Hooksett Riverwalk Trail links community to Allenstown


May 20—Ten years in the making, the 1.5-mile Hooksett Riverwalk Trail is an escape into nature.

It’s also a monarch butterfly way station, a front row seat on the Merrimack River, a carefree path through meadows and wetlands and a place to retreat from work and the raw-nerve buzz of I-93.

Fans and volunteers who helped to make the trail happen gathered last week at the trailhead to celebrate its grand opening.

“It’s the best thing that’s happened to recreation in Hooskett,” said Denise Volk, who treks part or all of it with walking poles, often with her husband, and sometimes with her son and granddog.

Nice trail?

“It is! It is!” said an after-work walker sampling it for the first time.

Accessibility

The trail is just one example of towns improving outdoor access and opportunities for regular exercise by buying and assembling privately owned parcels of lands, securing permits and easements and building walkways over wet areas to create walking tours. The result is postcard snapshots and close-ups of the natural world, soundtrack free of charge.

“We really think this is a flagship of the conservation efforts of Hooksett,” said David Hess, a former resident and past member of the town’s Conservation Commission, who helped steer the project through acquisitions and rights of way.

“I think the biggest thing is it connects the two towns (Hooksett and Allenstown). It’s rare to have this much conservation land — 226 acres, 3,900 feet of frontage — on the Merrimack south of Concord,” said Hooksett Conservation Chair Cindy Robertson. The entire trail is accessible to wheelchairs and people with walkers and strollers, “which is amazing.”

If you’re lucky, you may spot nesting eagles on a small island in the river, Robertson said. Neighbors and walkers have reported deer, moose and otters, and a neighbor’s game camera caught a meandering bobcat. The area is a designated monarch way station because of the abundance of milkweed in several open fields, Robertson said.

The trail begins at a parking lot at 101 Merrimack St., Hooksett, beside the Amoskeag Rowing Club, and emerges at the Allenstown border at Ferry Street.

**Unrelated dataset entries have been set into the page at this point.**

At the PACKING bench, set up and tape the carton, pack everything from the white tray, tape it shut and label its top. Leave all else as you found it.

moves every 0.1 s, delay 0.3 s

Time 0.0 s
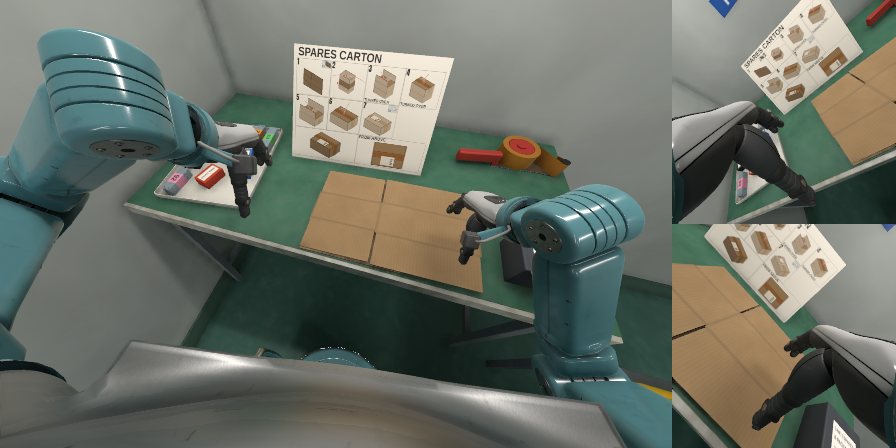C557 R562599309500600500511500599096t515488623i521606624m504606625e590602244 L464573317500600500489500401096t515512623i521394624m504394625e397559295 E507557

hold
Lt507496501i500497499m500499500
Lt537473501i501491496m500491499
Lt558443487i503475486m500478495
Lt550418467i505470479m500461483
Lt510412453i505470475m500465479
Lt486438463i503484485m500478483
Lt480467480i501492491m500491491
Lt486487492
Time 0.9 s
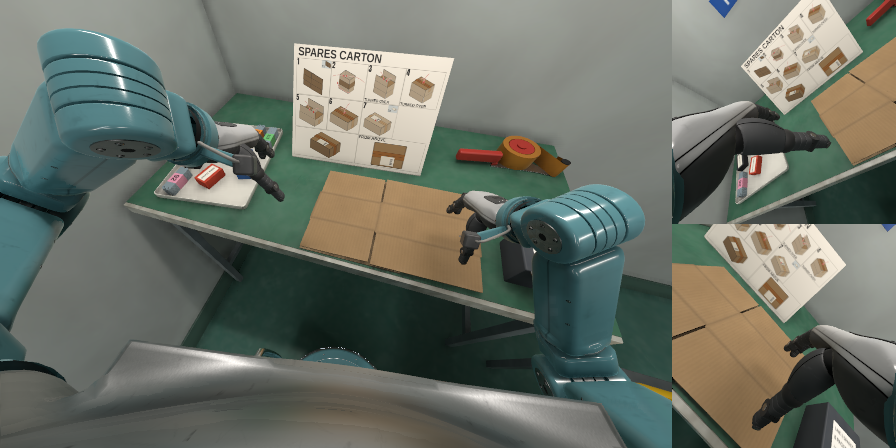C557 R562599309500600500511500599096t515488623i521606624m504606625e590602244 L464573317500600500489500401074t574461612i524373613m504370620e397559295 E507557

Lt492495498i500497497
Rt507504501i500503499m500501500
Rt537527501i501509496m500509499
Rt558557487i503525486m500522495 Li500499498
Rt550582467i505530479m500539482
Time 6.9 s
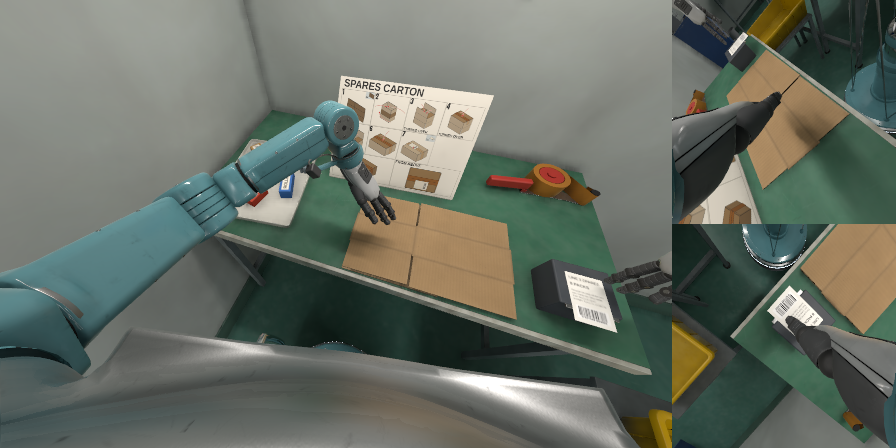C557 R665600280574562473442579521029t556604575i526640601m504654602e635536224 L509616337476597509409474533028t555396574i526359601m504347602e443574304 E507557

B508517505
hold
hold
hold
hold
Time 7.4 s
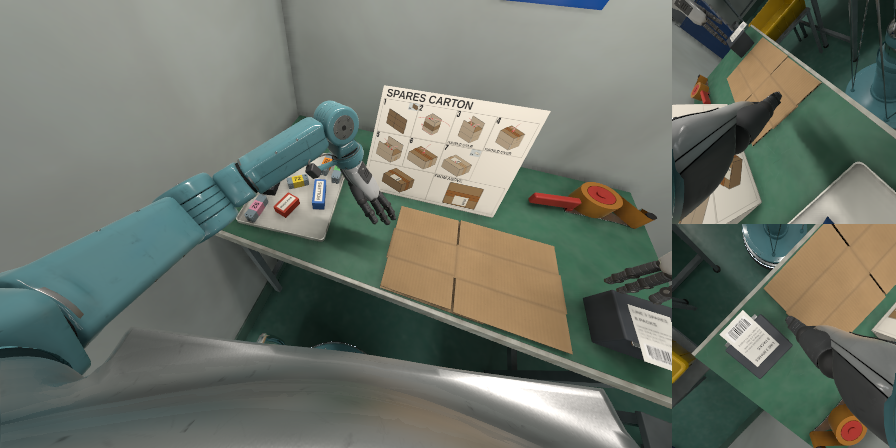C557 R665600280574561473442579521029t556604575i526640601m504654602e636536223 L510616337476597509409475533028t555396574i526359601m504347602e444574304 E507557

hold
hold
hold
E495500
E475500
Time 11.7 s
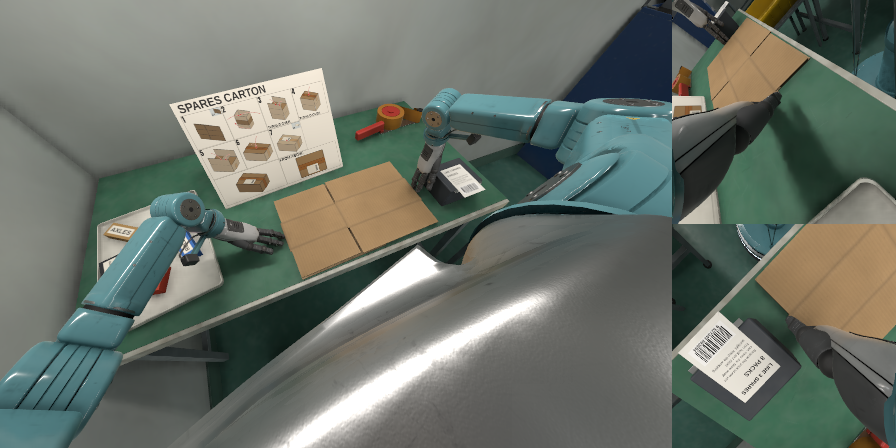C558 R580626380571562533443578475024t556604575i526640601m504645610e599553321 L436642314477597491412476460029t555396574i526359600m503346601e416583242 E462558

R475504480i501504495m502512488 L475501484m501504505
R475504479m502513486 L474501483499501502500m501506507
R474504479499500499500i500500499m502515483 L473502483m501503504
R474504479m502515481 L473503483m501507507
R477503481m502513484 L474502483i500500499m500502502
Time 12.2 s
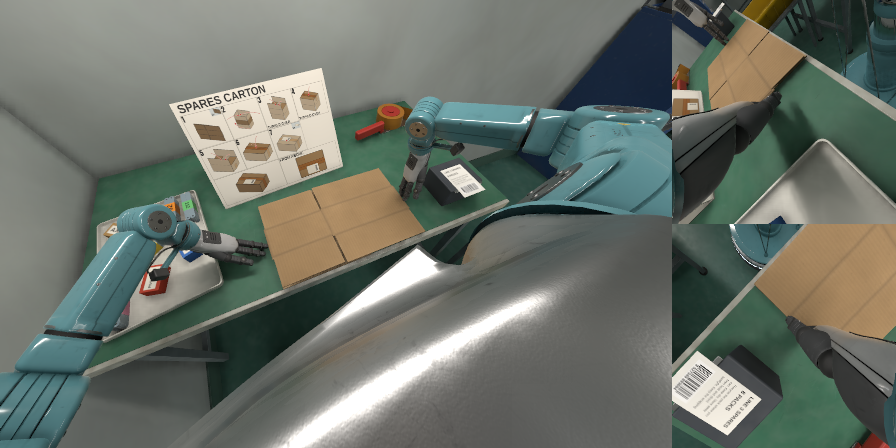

Hooksett contributed $115,000 toward the venture, Hess said. The rest of the roughly half-million dollars came from gifts and grants, including a $150,000 aquatic reserve grant from the New Hampshire Department of Environmental Services. Manchester Sand & Gravel provided an easement at no charge. The Society for the Protection of New Hampshire Forests paid $60,000 for an easement to preserve the land in the future.

“It was not a difficult project to sell,” Hess said. “It brings the community together in a natural setting. Even though we’re so close to the highway, it’s a place you can escape for today. It’s an island of tranquility.”

“So far, not bad,” said a walker near a bench on the loop through the marshland, which contains several wide wooden walkways.